Centos – Force time to stay put

For this answer, I'll assume that there may be several elements working hard to set your time straight. Since I don't really want to wild-guess about which one is working against you, I'll try and give you an answer which should help you find it yourself instead.

On a UNIX system, the clock can typically be set using the stime system call. As things evolved, it also became possible to set the clocks more accurately using the clock_settime call instead. You might also come accross settimeofday. When running date --set on a CentOS machine, strace revealed that it used clock_settime.

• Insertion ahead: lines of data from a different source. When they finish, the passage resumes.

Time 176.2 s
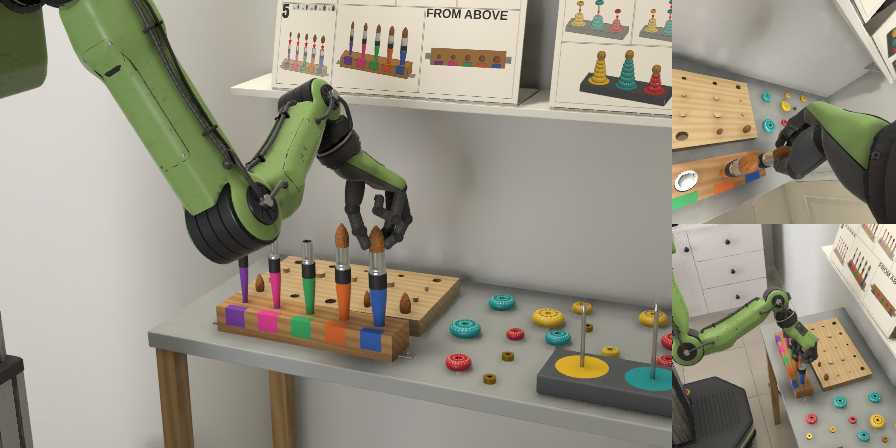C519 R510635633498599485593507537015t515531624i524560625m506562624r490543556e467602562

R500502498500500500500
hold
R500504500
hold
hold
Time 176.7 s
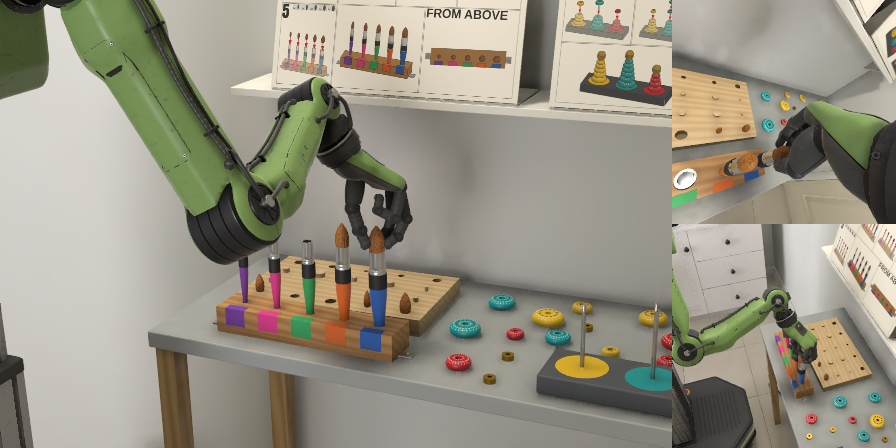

Knowing this, a solution would be to trace these system calls. Good thing is, Linux has a mechanism for that: debugfs. On my system, calling mount, I can see that this is available at /sys/kernel/debug :

$ mount
none on /sys/kernel/debug type debugfs (rw)
...

However, on some systems (including RedHat and probably CentOS), it isn't mounted at boot time. You'll therefore need to run...

# mount -t debugfs nodev /sys/kernel/debug

Also note that if you were in that directory before mounting, you might have to go out and back in before files start to appear in it.

Now we're ready to go. Let's enable the trace for our systems calls. I'm tracing all of them because I don't really want to check which one is really being used. Tracing for system calls can be set in /sys/kernel/debug/tracing/events/syscalls. In this directory, you should find...

sys_enter_stime
sys_enter_clock_settime
sys_enter_settimeofday

... depending on what's available on your system.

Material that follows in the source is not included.